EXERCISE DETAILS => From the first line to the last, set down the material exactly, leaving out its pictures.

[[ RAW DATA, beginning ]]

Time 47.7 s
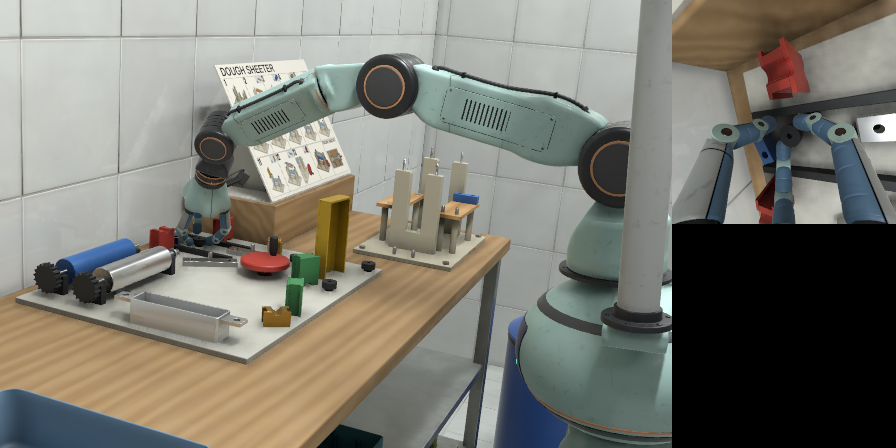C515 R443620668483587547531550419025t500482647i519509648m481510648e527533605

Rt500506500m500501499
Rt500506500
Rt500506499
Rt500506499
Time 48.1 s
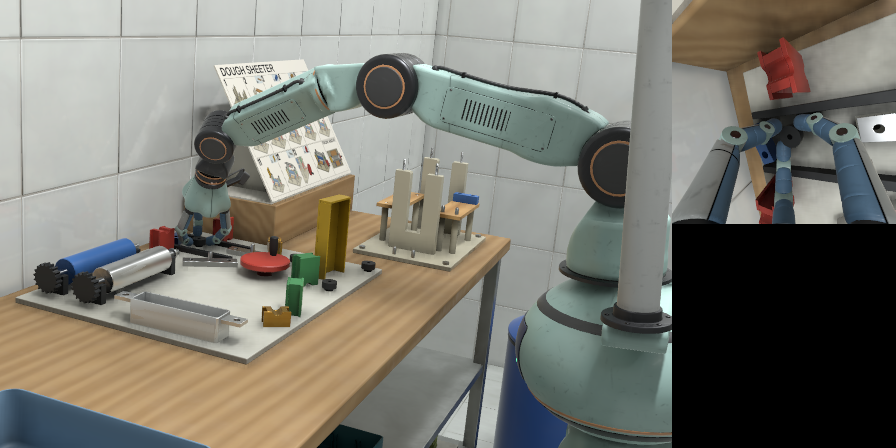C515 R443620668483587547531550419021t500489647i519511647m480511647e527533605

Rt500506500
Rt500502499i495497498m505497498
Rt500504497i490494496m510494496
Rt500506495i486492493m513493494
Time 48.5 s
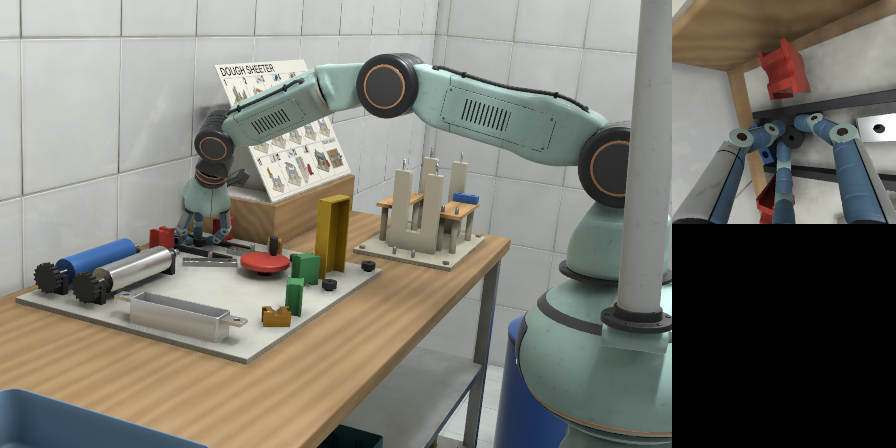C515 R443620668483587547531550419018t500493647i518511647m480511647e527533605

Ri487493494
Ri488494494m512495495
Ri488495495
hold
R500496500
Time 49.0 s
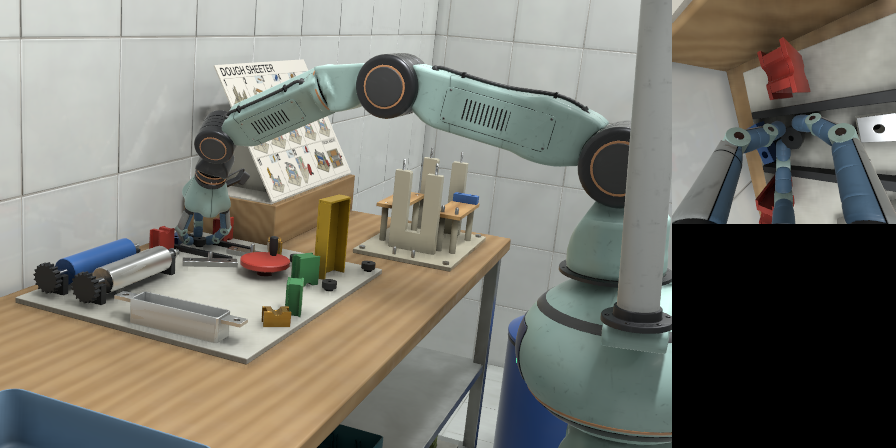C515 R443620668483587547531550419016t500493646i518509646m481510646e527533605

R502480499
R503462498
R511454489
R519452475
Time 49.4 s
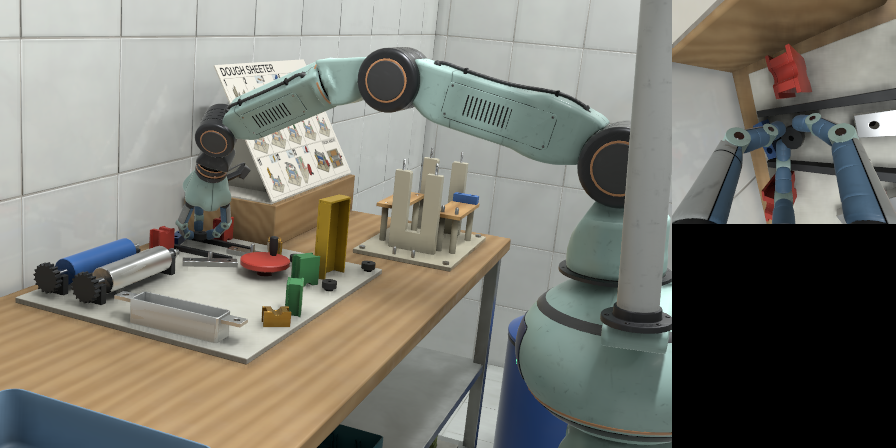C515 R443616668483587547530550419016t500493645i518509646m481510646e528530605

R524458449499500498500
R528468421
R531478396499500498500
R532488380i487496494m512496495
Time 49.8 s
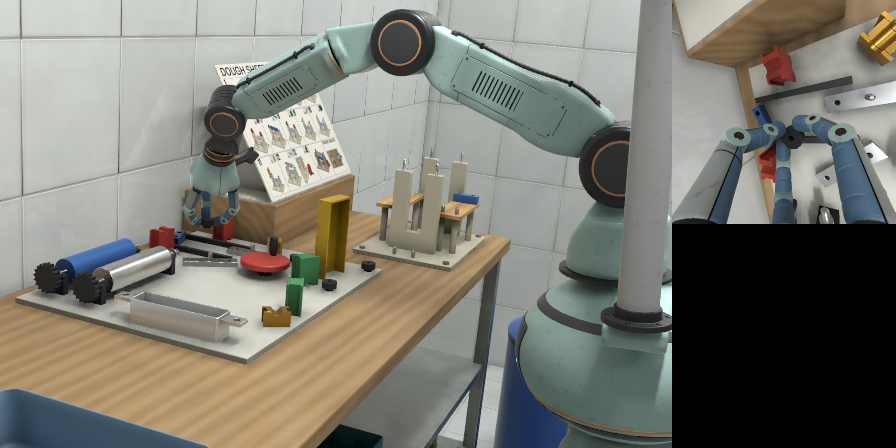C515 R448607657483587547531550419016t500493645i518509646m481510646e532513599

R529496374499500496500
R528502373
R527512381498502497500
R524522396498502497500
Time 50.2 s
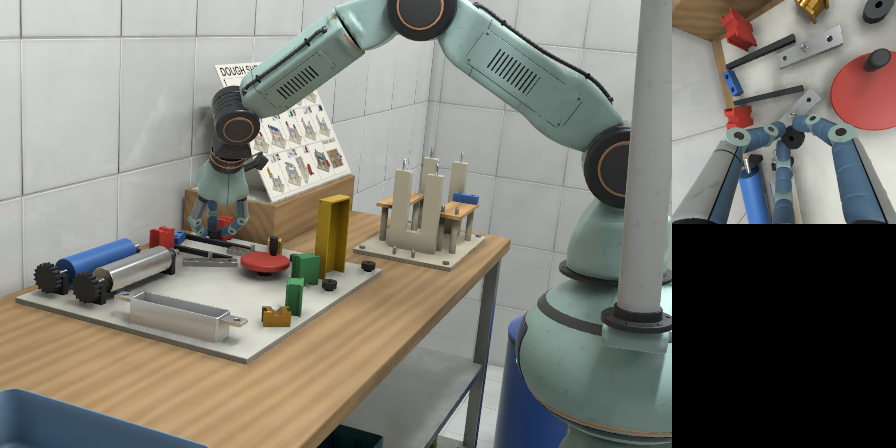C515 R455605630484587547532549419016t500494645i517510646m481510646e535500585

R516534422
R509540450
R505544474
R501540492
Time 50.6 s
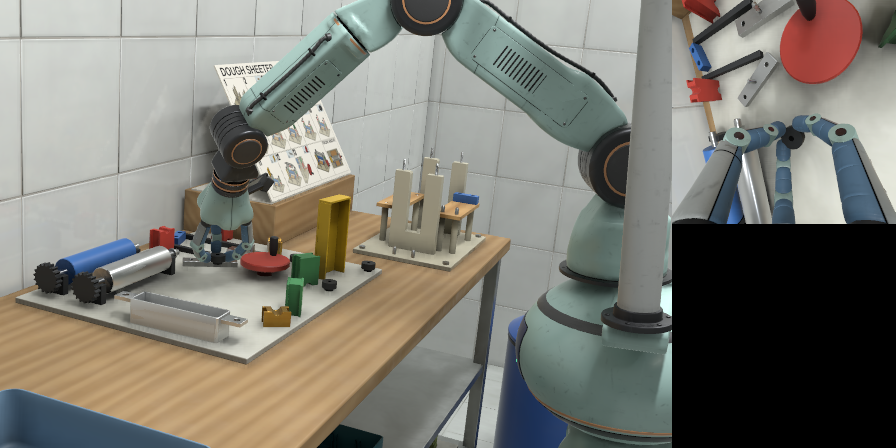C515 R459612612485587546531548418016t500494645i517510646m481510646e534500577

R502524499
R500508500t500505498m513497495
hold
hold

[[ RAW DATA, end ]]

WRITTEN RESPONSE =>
Time 47.7 s
C515 R443620668483587547531550419025t500482647i519509648m481510648e527533605

Rt500506500m500501499
Rt500506500
Rt500506499
Rt500506499
Time 48.1 s
C515 R443620668483587547531550419021t500489647i519511647m480511647e527533605

Rt500506500
Rt500502499i495497498m505497498
Rt500504497i490494496m510494496
Rt500506495i486492493m513493494
Time 48.5 s
C515 R443620668483587547531550419018t500493647i518511647m480511647e527533605

Ri487493494
Ri488494494m512495495
Ri488495495
hold
R500496500
Time 49.0 s
C515 R443620668483587547531550419016t500493646i518509646m481510646e527533605

R502480499
R503462498
R511454489
R519452475
Time 49.4 s
C515 R443616668483587547530550419016t500493645i518509646m481510646e528530605

R524458449499500498500
R528468421
R531478396499500498500
R532488380i487496494m512496495
Time 49.8 s
C515 R448607657483587547531550419016t500493645i518509646m481510646e532513599

R529496374499500496500
R528502373
R527512381498502497500
R524522396498502497500
Time 50.2 s
C515 R455605630484587547532549419016t500494645i517510646m481510646e535500585

R516534422
R509540450
R505544474
R501540492
Time 50.6 s
C515 R459612612485587546531548418016t500494645i517510646m481510646e534500577

R502524499
R500508500t500505498m513497495
hold
hold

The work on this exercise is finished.